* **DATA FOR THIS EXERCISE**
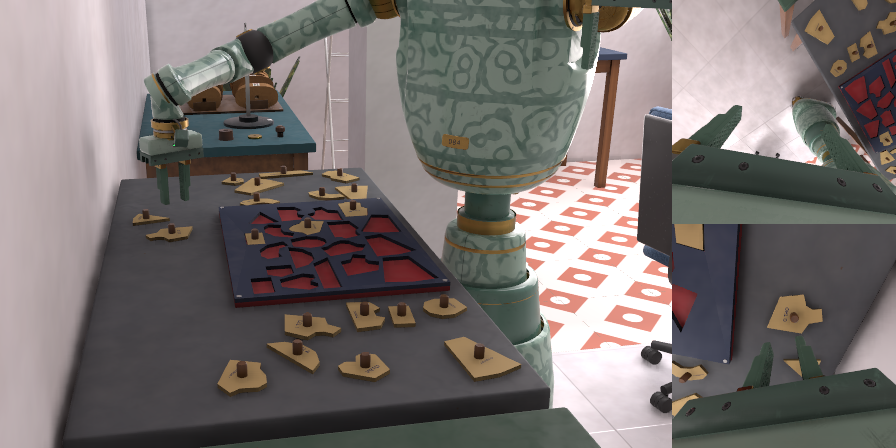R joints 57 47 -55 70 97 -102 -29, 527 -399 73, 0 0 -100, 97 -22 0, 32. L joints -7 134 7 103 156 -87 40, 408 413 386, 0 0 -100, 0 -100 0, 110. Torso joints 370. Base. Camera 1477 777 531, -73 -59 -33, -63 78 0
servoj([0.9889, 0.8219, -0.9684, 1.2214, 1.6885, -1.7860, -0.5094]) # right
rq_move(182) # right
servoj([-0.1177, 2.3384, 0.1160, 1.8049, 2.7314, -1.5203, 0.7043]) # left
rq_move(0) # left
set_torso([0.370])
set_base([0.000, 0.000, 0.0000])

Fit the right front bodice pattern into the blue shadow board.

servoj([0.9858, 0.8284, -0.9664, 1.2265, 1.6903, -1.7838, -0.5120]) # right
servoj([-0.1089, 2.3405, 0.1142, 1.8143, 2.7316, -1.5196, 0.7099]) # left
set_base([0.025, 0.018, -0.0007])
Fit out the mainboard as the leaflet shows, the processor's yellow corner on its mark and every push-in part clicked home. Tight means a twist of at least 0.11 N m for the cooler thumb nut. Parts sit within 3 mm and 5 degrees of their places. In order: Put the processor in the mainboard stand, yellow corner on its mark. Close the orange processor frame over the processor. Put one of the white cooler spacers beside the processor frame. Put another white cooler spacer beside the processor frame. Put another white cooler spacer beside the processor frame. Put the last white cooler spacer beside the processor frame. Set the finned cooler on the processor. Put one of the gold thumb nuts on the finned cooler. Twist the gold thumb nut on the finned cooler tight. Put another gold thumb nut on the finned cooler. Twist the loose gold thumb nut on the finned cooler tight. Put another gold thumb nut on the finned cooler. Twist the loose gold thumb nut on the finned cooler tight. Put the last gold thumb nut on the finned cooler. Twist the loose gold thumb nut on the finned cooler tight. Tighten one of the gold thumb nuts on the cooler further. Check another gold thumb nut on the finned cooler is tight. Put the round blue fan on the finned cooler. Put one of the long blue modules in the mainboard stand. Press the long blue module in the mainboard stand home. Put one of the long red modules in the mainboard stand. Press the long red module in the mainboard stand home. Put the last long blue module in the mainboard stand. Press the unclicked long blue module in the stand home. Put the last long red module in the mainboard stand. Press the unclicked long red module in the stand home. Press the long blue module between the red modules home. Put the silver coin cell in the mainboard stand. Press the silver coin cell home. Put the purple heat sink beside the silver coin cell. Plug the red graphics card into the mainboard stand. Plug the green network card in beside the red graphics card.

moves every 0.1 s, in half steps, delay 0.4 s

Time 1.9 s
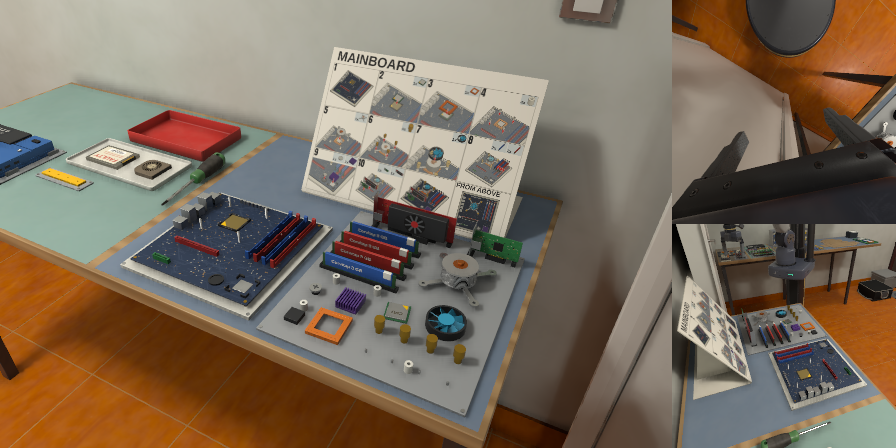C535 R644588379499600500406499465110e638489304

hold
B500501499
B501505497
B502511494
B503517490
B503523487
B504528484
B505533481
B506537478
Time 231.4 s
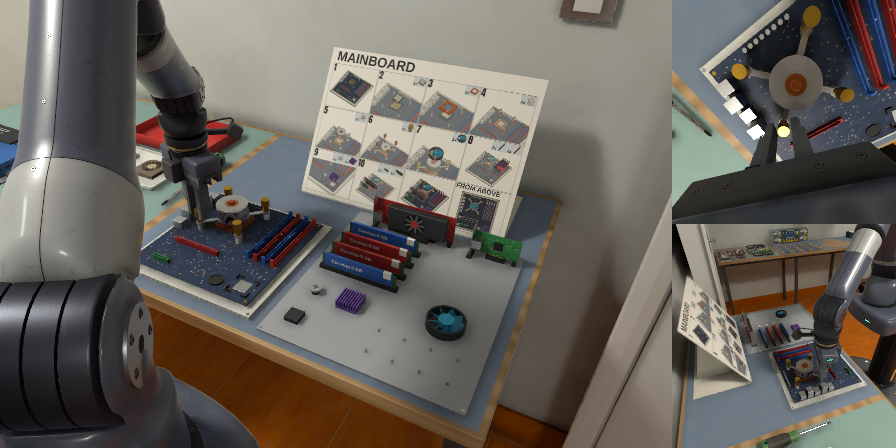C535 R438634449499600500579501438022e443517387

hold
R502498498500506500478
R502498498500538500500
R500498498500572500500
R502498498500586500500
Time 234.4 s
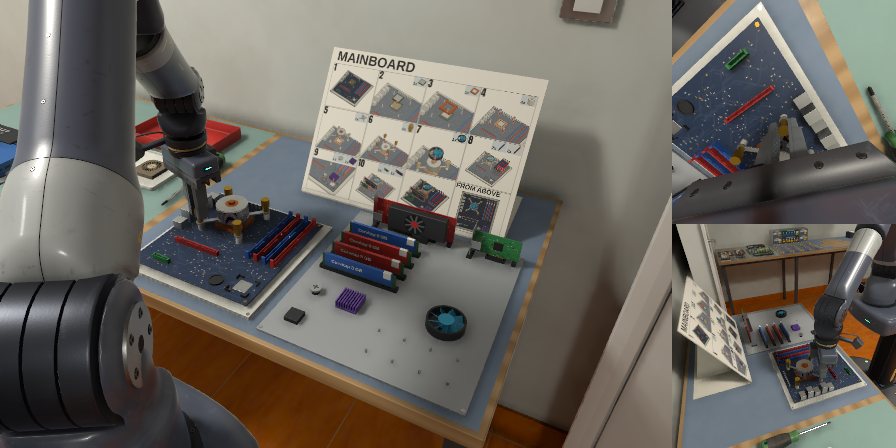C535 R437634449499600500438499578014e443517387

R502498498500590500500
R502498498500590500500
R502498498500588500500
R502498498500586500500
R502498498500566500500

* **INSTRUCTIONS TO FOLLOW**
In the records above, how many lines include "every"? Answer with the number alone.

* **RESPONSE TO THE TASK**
2